Whilst the maid brought her headkerchief and her cloak, and the magistrate in a low tone told he servant to have his horse ready, too, Frau Christine asked Cordula to bring Eva from the hospital, if she felt no disgust at the sight of common people suffering from wounds.

“The huts of our wood-cutters, labourers, and fishermen look cleaner, it is true, than the hovels of the charcoal burners and quarrymen in the Montfort forests and mountains; yet none of them are perfumed with sandal-wood and attar of roses, and the blow of the axe which gashes one of our wood-cutter’s flesh presents a similar spectacle to the wounds which your criminals bring with them to Schweinau. And let me tell you, I am the leech in Montfort, and unless death is near, and the chaplain accompanies me bearing the sacrament, I often go alone with the manservant, the maid, or the pages who carry my medicines. Since I grew up I have attended to our sick, and I cannot tell you how many fractures, wounds, hurts, and fevers I have cured or seen progress to a fatal end. I stand godmother to nearly all the newborn infants in our villages and hamlets. The mothers whom I nurse insist upon it. There are almost as many Cordulas as girls on the Montfort estates, and in many a hut there are two or three of them. Michel the fisherman has a Cordula, a Cordel, and a Dulla. Therefore it follows that I am accustomed to severe wounds, though my heart often aches at the sight of them. I know how to bandage as well as a barber, and, if necessary, can even use the knife.”

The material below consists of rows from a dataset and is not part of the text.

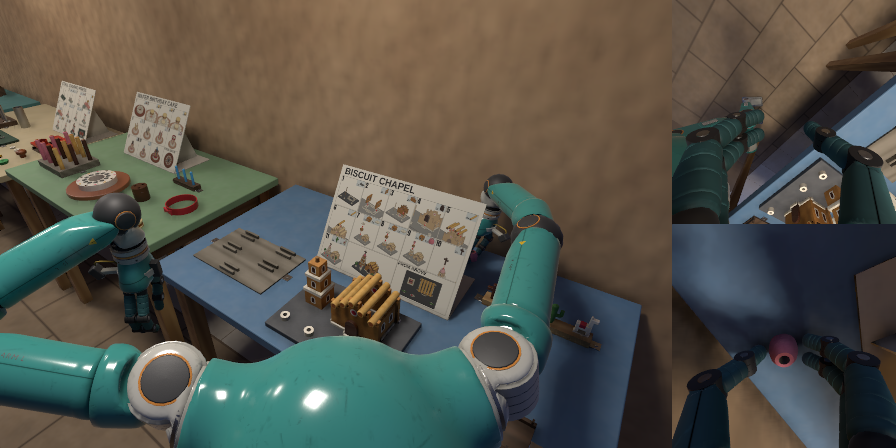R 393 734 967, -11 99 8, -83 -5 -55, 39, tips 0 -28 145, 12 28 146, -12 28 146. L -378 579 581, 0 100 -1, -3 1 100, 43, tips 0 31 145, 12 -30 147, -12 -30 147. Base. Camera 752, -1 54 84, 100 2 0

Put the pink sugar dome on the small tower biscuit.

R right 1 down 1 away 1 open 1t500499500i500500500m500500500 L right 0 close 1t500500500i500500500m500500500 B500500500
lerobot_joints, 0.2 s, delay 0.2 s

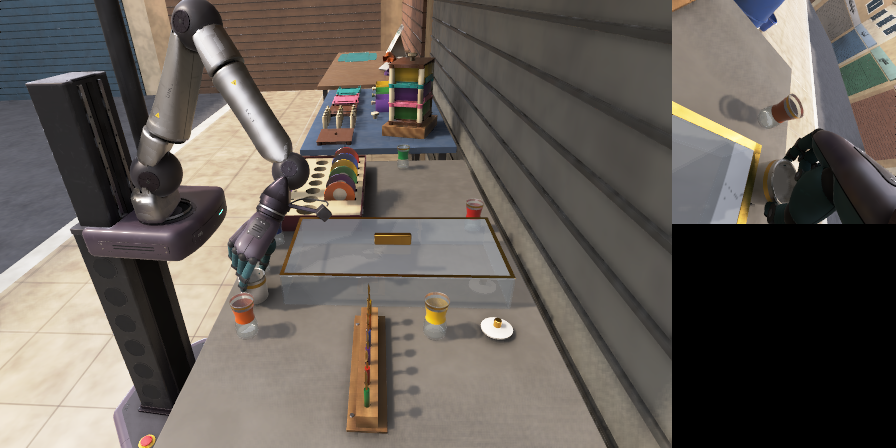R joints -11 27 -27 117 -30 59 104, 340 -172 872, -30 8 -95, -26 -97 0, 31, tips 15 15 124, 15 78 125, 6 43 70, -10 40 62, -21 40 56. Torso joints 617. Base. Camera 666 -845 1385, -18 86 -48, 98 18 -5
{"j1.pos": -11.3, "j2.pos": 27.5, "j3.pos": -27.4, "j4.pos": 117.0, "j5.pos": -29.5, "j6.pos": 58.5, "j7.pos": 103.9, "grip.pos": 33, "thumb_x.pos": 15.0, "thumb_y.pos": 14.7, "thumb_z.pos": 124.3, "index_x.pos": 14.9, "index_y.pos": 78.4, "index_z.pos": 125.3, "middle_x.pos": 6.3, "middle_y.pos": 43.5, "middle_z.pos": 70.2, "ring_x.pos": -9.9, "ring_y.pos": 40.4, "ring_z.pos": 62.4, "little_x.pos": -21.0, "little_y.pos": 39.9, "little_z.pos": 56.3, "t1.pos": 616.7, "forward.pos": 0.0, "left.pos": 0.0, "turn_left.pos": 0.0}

“I thought so,” cried the magistrate, much comforted. “Set my delicate little Eva an example if her courage fails; or, what would be still better, if you see that the horrible business goes too much against the grain, persuade her to give up work which requires stronger hands and a less sensitive nature. But there are the horses already. I want to go to the city, too, Christel, and it’s lucky that I don’t have to go alone at night.”

“So said the man who jumped in to save somebody from drowning,” replied Fran Christine laughing: “It’s lucky it happened, because I was just going to take a bath!” But it pleased her to have her husband’s companionship, and she did not approach her horse until he had examined the saddle-girth and the bridle with the utmost care.

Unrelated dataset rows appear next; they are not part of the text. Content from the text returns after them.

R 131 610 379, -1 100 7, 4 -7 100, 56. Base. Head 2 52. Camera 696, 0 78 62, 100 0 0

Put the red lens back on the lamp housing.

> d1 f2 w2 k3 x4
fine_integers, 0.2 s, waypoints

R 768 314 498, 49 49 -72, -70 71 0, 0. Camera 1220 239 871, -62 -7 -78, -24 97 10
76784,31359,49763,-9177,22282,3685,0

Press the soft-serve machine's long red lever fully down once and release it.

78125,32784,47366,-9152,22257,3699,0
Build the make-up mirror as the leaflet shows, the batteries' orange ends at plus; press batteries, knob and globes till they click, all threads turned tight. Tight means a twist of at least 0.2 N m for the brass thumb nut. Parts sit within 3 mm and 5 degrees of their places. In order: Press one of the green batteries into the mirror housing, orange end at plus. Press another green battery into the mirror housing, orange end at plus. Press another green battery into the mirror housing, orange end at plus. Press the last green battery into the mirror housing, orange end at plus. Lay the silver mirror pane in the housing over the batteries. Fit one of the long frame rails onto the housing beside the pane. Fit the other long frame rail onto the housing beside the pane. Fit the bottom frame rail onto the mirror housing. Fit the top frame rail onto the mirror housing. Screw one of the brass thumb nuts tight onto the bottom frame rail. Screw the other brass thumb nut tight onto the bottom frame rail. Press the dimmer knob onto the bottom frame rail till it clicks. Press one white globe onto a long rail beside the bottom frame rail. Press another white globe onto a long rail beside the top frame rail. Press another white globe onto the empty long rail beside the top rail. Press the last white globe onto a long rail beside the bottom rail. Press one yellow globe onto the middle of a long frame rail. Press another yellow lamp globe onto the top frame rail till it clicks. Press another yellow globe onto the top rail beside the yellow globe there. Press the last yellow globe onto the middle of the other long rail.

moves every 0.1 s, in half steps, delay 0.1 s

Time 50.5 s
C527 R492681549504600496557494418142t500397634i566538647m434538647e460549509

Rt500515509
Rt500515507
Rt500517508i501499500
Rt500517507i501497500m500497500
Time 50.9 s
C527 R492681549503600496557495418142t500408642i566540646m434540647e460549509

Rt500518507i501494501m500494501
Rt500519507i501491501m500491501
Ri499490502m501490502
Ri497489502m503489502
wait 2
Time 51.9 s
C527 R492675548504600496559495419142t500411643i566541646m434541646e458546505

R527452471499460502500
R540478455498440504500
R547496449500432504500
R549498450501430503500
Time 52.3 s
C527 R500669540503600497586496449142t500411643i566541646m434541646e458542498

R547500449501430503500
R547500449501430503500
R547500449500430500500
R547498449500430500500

Before putting her foot in the stirrup, she told the old housekeeper to take Countess von Montfort to the hospital and commend her to the special care of Sister Hildegard. She would call for Cordula and Eva on her return from the city; but they must not wait for her should the strength of either fail. She had ordered a sedan-chair to be kept ready for her niece at the hospital. A second one would be at the countess’s disposal.

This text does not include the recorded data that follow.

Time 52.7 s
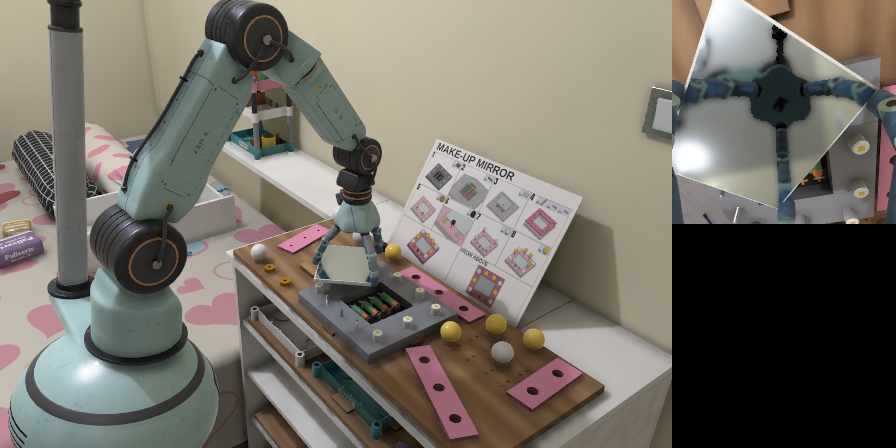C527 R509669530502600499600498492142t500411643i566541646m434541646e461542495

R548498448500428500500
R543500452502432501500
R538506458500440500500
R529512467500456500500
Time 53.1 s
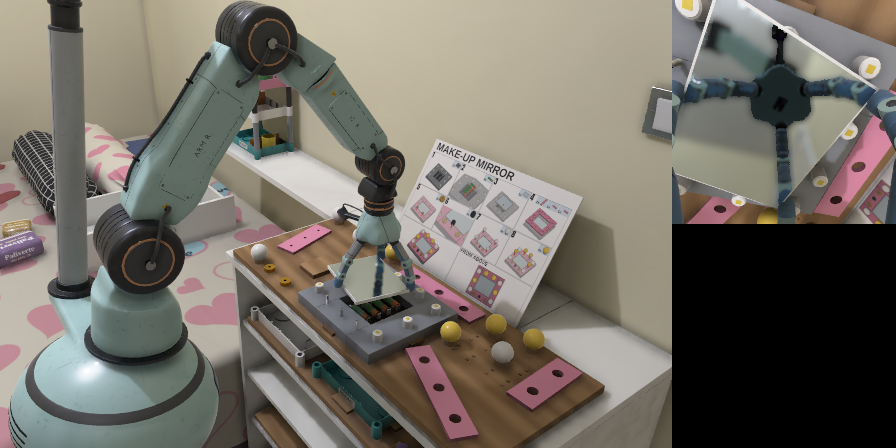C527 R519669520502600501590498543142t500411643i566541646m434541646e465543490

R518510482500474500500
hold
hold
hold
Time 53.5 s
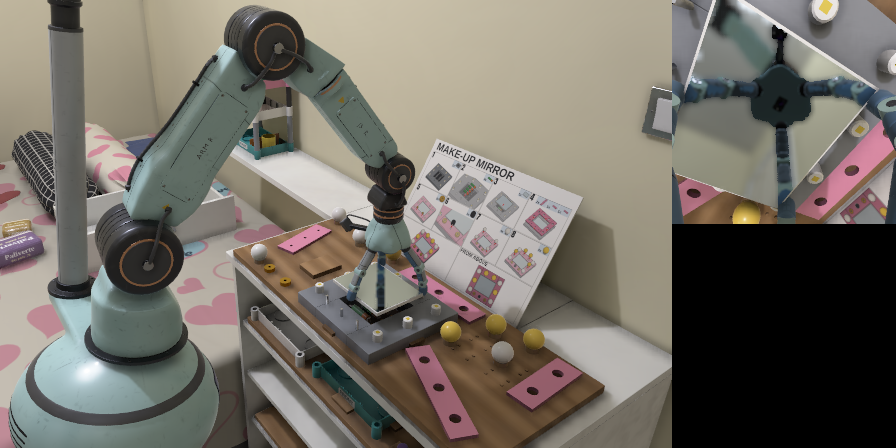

“That’s what I call foresight!” cried the magistrate laughing. “Only, my dear countess, see that our little saint doesn’t attempt anything too hard. Her pious heart would run her little head against the wall if matters came to that and, like the noble Moorish steeds, she would drop dead in her tracks rather than stop. Such a delicate creature is like a lute. When the key is raised higher and higher the string snaps, and we want to avoid that. With you, my young heroine——”

“There is no danger of that kind,” Cordula gaily protested. “This instrument is provided with metal strings; the tone is neither sweet nor musical, but they are durable.”

“Good, firm material, such as I like,” the magistrate declared. Then he helped his wife mount her horse, placed the bridle in her left hand, looked at the saddle-girth again, and, spite of his corpulence, swung himself nimbly enough on his strong steed. Then, with Frau Christine, he trotted after the torch-bearers towards the city.